Search code examples
pythonsplitdirectorydataset

Randomly splitting 1 file from many files based on ID


In my dataset, I have a large number of images in jpg format and they are named [ID]_[Cam]_[Frame].jpg. The dataset contains many IDs, and every ID has a different number of image. I want to randomly take 1 image from each ID into a different set of images. The problem is that the IDs in the dataset aren't always in order (Sometimes jump and skipped some numbers). As for the example below, the set of files doesn't have ID number 2 and 3.

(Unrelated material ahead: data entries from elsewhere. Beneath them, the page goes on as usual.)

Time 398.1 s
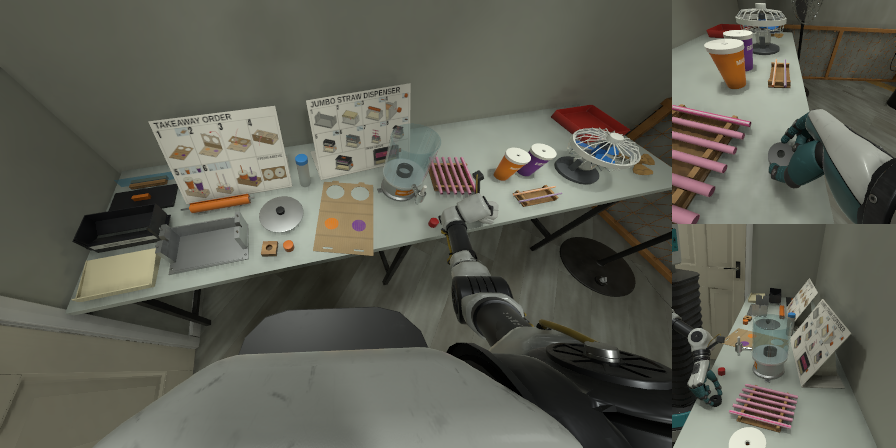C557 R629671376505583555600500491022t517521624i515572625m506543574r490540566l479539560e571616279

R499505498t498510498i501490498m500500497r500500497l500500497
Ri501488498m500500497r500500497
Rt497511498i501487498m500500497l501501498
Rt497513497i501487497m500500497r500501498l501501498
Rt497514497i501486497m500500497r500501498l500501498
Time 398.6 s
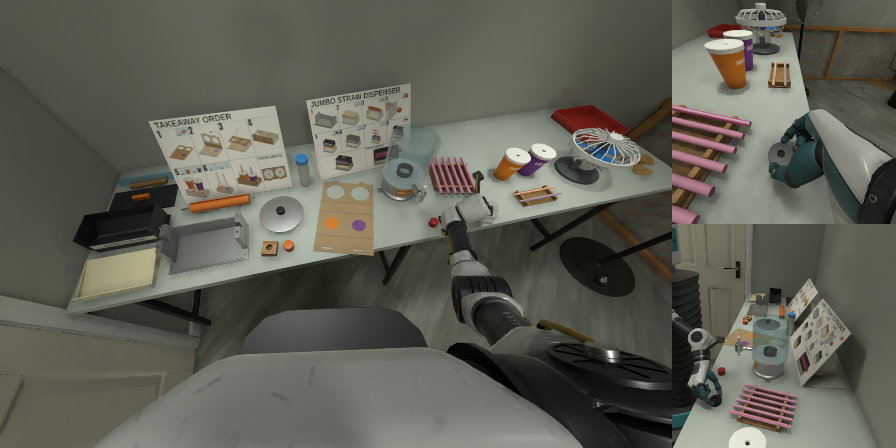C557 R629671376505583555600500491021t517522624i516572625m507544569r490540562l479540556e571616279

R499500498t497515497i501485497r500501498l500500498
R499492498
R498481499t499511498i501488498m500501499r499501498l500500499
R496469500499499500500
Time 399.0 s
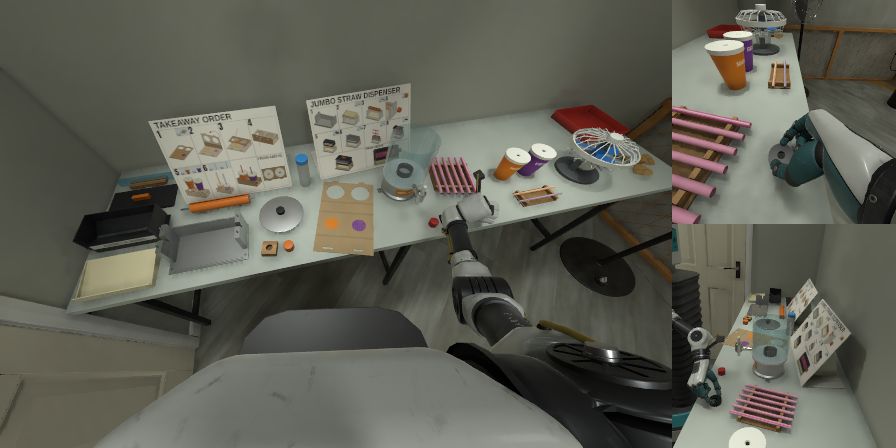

Is there any python code to do this?


Before

  • TrainSet
    • 00000000_0001_00000000.jpg
    • 00000000_0001_00000001.jpg
    • 00000000_0002_00000001.jpg
    • 00000001_0001_00000001.jpg
    • 00000001_0002_00000001.jpg
    • 00000001_0002_00000002.jpg
    • 00000004_0001_00000001.jpg
    • 00000004_0002_00000001.jpg

After

  • TrainSet

    • 00000000_0001_00000000.jpg
    • 00000000_0001_00000002.jpg
    • 00000001_0002_00000001.jpg
    • 00000001_0001_00000001.jpg
    • 00000004_0001_00000001.jpg
  • ValidationSet

    • 00000000_0001_00000001.jpg
    • 00000001_0001_00000002.jpg
    • 00000004_0001_00000002.jpg

Solution

  • In this case, I would use a dictionary with id as the key and list of the name of files with matching id as the value. Then randomly picks the array from the dict.

    import os
    from random import choice
    from pathlib import Path
    import shutil
    
    source_folder = "SOURCE_FOLDER"
    
    dest_folder = "DEST_FOLDER"
    
    dir_list = os.listdir(source_folder)
    
    ids = {}
    
    for f in dir_list:
        f_id = f.split("_")[0]
        ids[f_id] = [f, *ids.get(f_id, [])]
    
    Path(dest_folder).mkdir(parents=True, exist_ok=True)
    
    for files in ids.values():
        random_file = choice(files)
        shutil.move(
            os.path.join(source_folder, random_file), os.path.join(dest_folder, random_file)
        )
    
    

    In your case, replace SOURCE_FOLDER with TrainSet and DEST_FOLDER with ValidationSet.